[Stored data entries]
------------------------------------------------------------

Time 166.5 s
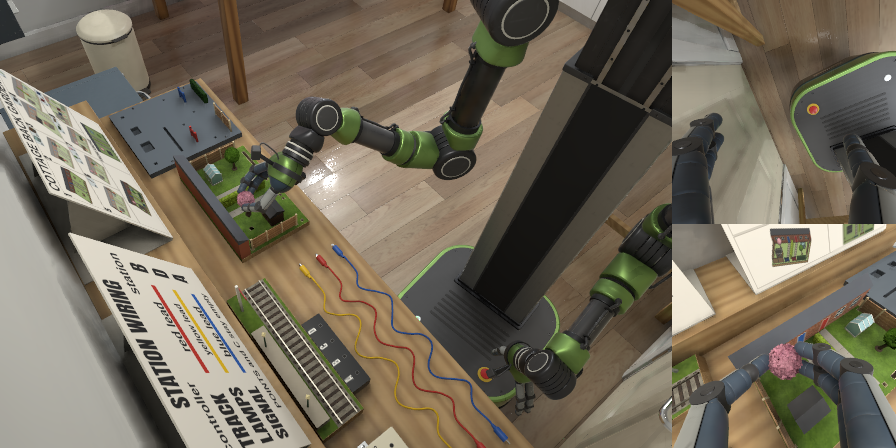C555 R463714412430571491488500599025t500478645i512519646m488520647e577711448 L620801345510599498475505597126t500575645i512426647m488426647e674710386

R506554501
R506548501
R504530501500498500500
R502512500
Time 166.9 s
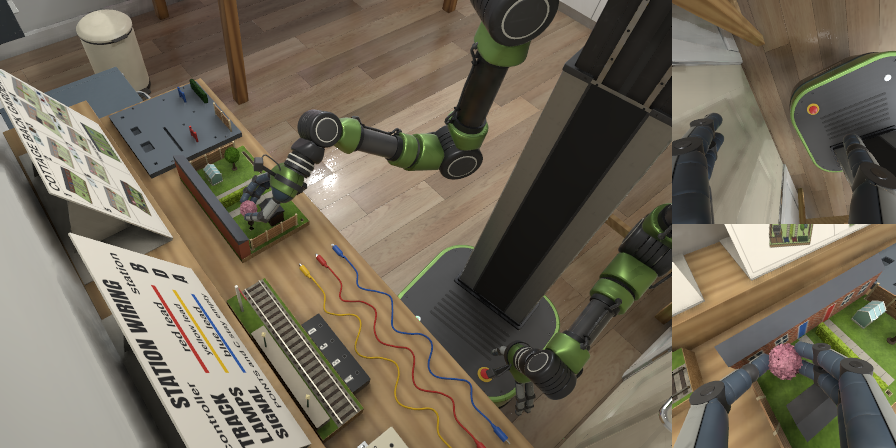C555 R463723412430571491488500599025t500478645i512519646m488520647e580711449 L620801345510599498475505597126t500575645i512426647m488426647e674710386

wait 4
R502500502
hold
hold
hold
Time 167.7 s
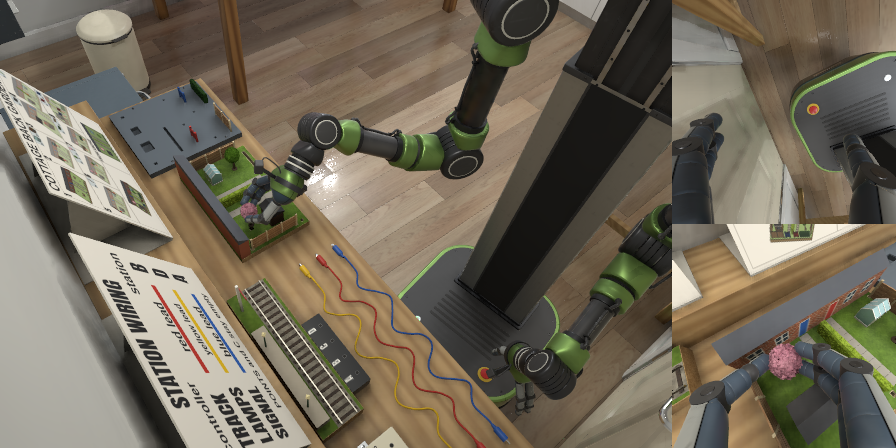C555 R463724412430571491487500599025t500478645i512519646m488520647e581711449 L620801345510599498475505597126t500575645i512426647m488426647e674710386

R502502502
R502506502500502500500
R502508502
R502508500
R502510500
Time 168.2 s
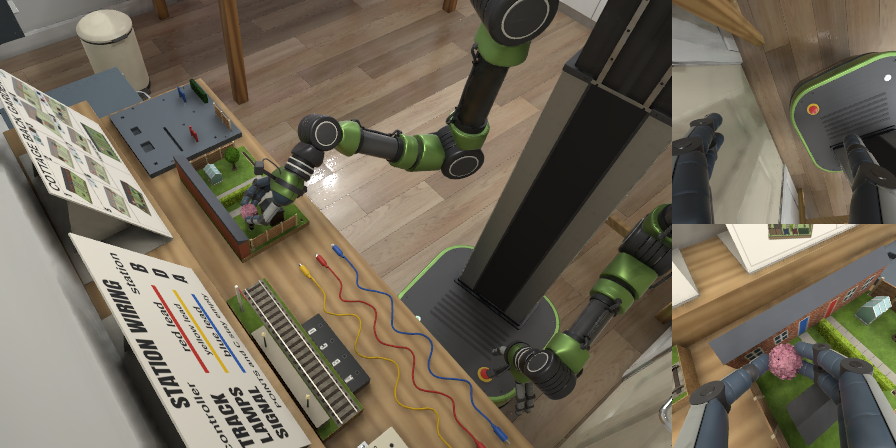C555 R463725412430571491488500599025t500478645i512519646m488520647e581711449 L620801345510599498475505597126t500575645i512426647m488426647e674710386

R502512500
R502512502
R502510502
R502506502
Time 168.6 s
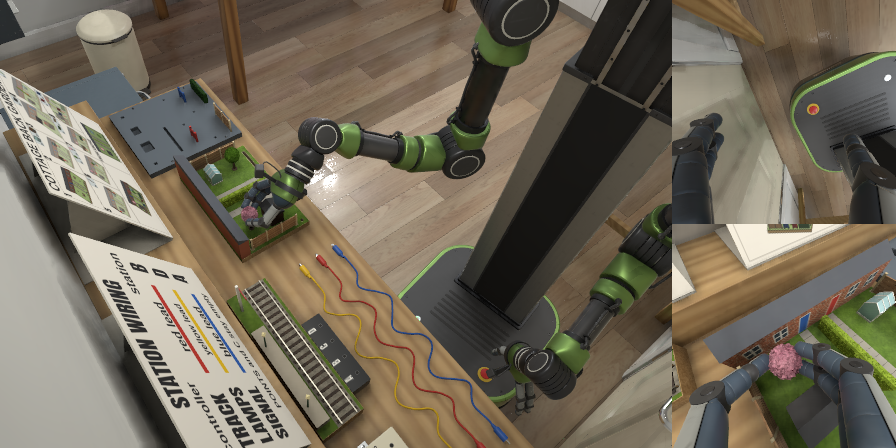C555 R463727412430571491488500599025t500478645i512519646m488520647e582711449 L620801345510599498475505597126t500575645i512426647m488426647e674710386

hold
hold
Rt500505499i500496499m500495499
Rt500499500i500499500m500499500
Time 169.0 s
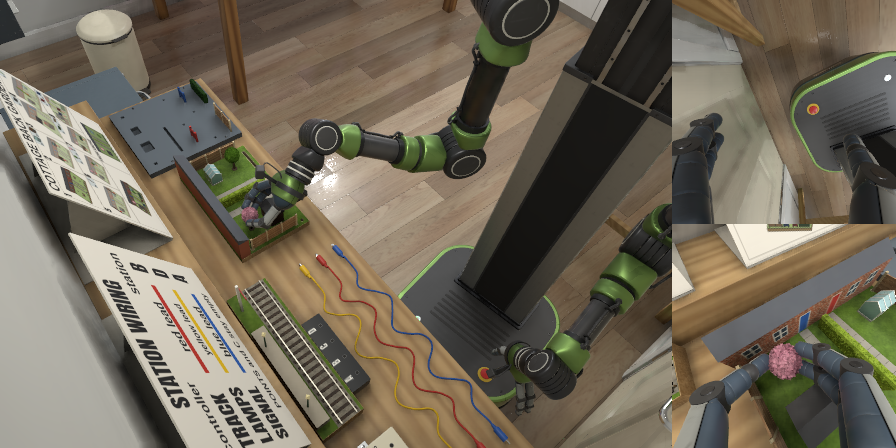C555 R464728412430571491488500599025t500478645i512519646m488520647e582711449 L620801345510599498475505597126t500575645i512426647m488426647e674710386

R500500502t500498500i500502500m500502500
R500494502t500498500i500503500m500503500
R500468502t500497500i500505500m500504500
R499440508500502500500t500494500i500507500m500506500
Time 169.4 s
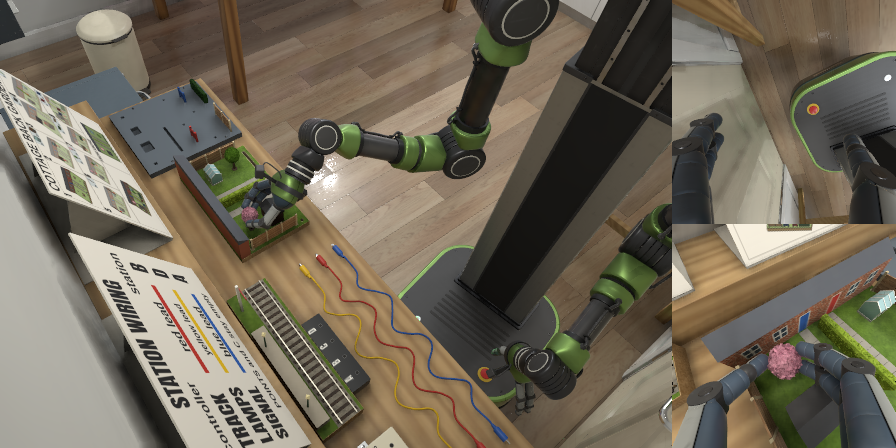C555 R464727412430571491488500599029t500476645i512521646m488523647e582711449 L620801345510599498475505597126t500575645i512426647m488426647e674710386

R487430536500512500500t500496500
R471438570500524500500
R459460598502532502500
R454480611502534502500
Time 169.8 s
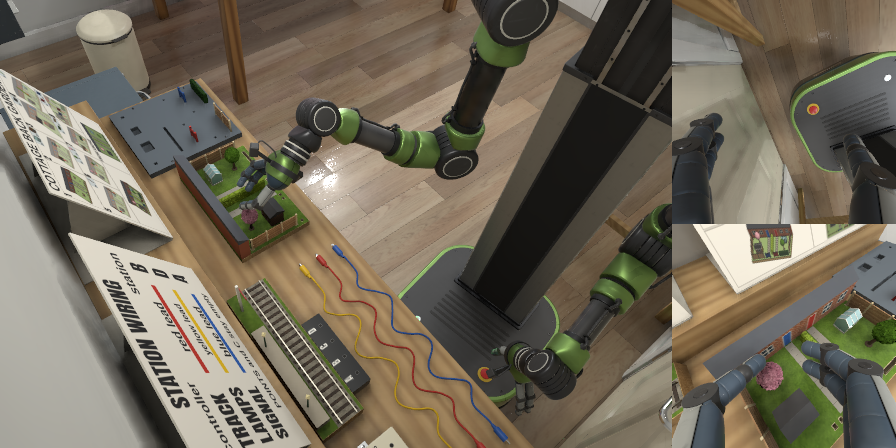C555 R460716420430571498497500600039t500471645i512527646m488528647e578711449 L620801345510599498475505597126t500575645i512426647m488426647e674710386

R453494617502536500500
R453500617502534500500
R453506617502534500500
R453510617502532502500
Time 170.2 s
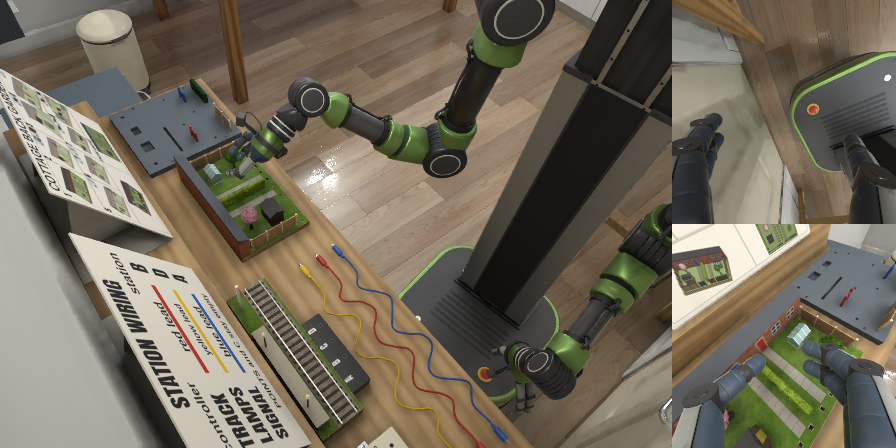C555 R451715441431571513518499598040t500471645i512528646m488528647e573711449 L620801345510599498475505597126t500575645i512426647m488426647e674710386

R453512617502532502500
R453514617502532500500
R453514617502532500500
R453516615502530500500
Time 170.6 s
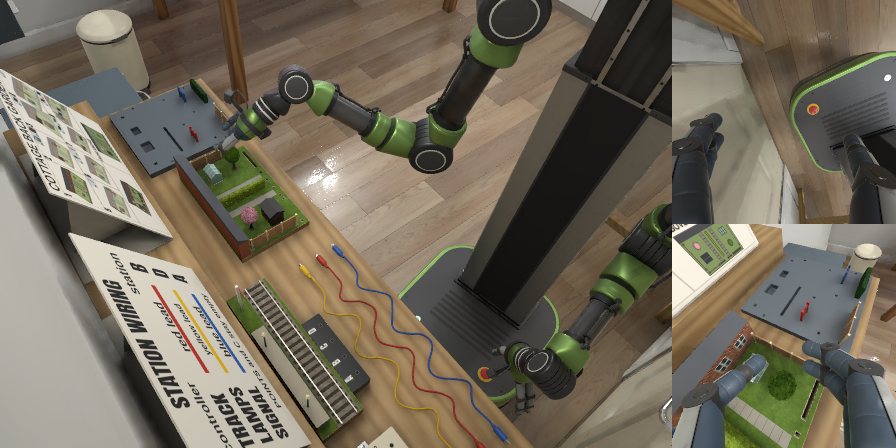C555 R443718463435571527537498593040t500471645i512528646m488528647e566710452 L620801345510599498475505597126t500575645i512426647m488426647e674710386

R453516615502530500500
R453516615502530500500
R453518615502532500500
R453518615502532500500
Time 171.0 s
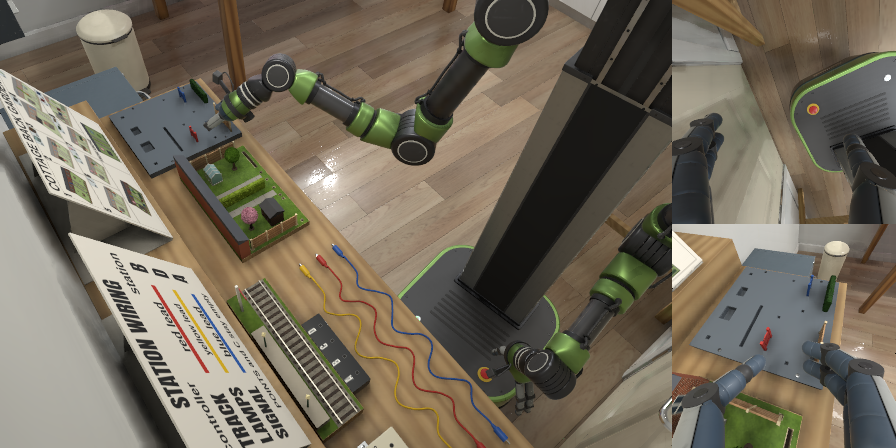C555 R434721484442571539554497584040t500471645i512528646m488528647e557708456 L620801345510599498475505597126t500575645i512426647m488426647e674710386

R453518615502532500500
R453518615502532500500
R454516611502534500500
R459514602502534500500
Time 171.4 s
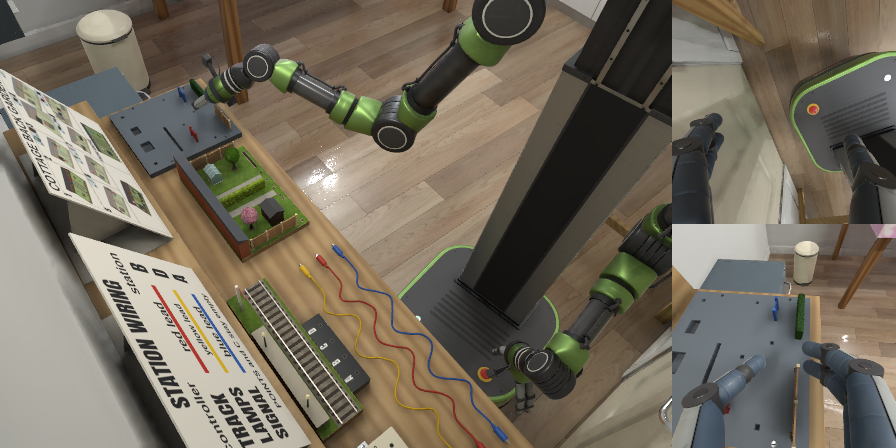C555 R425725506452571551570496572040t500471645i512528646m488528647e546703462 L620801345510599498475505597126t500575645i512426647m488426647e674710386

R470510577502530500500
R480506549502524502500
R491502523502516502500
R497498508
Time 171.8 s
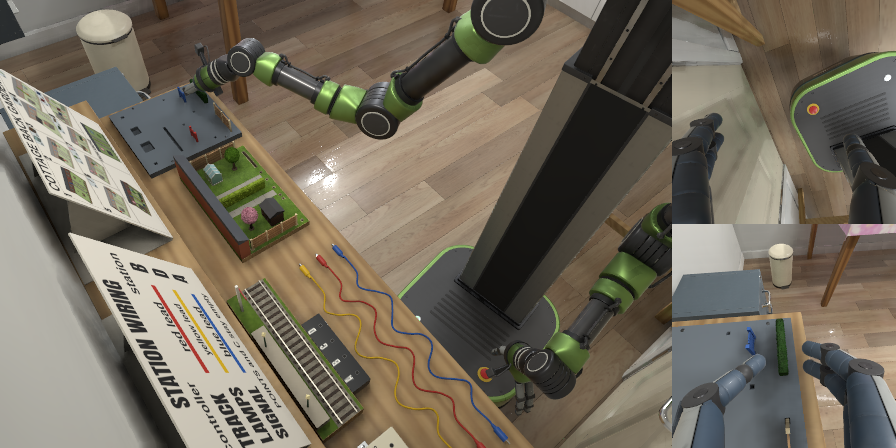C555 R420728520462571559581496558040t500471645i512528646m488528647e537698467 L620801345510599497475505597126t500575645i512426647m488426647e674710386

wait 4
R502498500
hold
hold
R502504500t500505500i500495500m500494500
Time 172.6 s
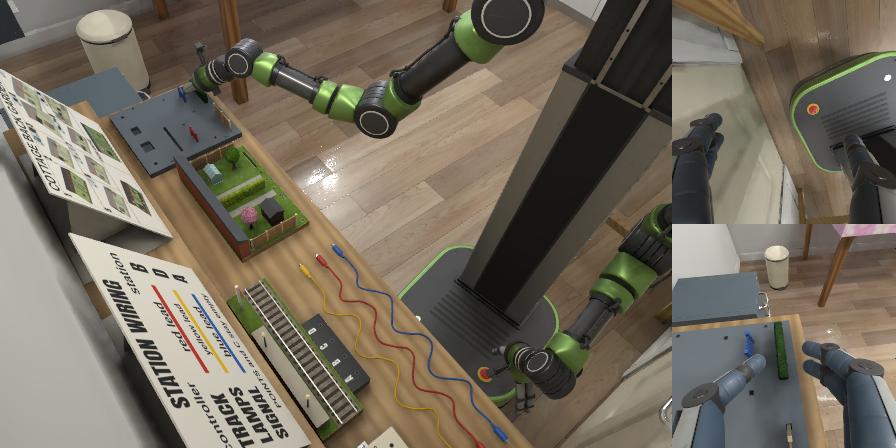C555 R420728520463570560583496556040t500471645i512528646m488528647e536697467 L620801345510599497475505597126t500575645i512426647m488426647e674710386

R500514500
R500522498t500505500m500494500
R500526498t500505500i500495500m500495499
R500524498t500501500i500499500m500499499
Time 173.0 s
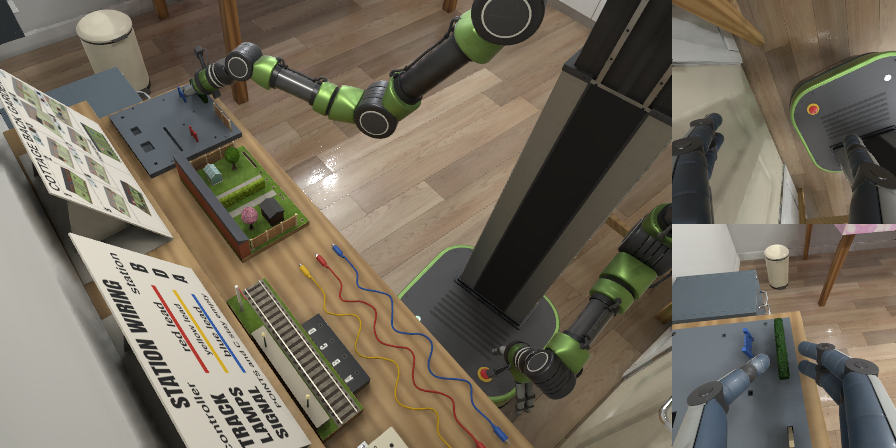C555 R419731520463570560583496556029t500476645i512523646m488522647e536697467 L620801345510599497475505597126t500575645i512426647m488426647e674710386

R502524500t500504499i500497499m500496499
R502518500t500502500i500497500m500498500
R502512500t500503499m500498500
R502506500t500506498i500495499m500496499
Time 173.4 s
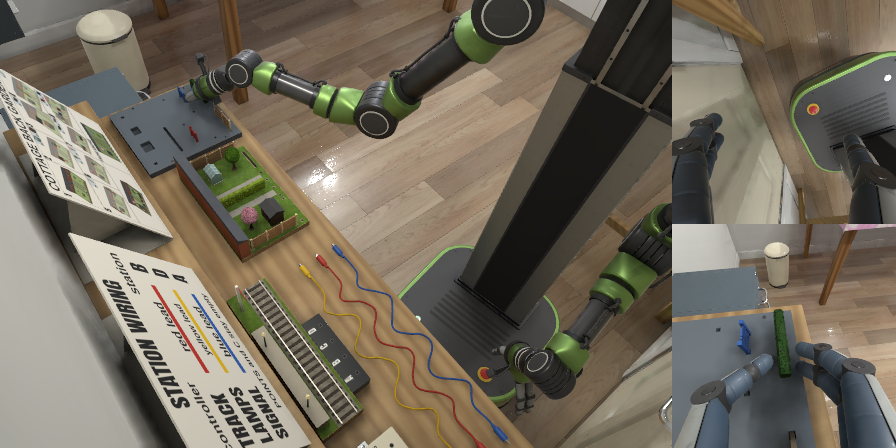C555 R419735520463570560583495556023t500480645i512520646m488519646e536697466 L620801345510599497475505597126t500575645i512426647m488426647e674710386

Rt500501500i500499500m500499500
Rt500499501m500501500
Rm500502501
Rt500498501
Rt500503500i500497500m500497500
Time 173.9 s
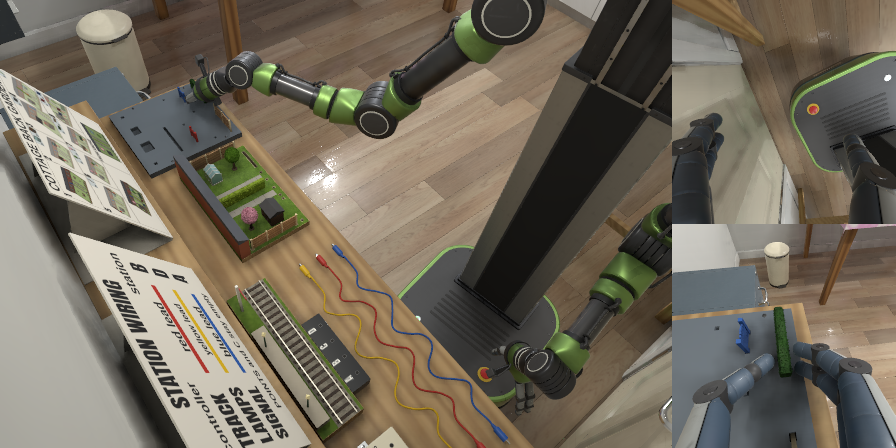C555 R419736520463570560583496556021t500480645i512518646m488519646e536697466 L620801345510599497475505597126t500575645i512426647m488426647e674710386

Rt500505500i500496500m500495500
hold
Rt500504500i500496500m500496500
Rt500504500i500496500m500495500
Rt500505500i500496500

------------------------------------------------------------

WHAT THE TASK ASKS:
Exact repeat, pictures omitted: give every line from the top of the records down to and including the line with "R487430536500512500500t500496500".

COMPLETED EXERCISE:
Time 166.5 s
C555 R463714412430571491488500599025t500478645i512519646m488520647e577711448 L620801345510599498475505597126t500575645i512426647m488426647e674710386

R506554501
R506548501
R504530501500498500500
R502512500
Time 166.9 s
C555 R463723412430571491488500599025t500478645i512519646m488520647e580711449 L620801345510599498475505597126t500575645i512426647m488426647e674710386

wait 4
R502500502
hold
hold
hold
Time 167.7 s
C555 R463724412430571491487500599025t500478645i512519646m488520647e581711449 L620801345510599498475505597126t500575645i512426647m488426647e674710386

R502502502
R502506502500502500500
R502508502
R502508500
R502510500
Time 168.2 s
C555 R463725412430571491488500599025t500478645i512519646m488520647e581711449 L620801345510599498475505597126t500575645i512426647m488426647e674710386

R502512500
R502512502
R502510502
R502506502
Time 168.6 s
C555 R463727412430571491488500599025t500478645i512519646m488520647e582711449 L620801345510599498475505597126t500575645i512426647m488426647e674710386

hold
hold
Rt500505499i500496499m500495499
Rt500499500i500499500m500499500
Time 169.0 s
C555 R464728412430571491488500599025t500478645i512519646m488520647e582711449 L620801345510599498475505597126t500575645i512426647m488426647e674710386

R500500502t500498500i500502500m500502500
R500494502t500498500i500503500m500503500
R500468502t500497500i500505500m500504500
R499440508500502500500t500494500i500507500m500506500
Time 169.4 s
C555 R464727412430571491488500599029t500476645i512521646m488523647e582711449 L620801345510599498475505597126t500575645i512426647m488426647e674710386

R487430536500512500500t500496500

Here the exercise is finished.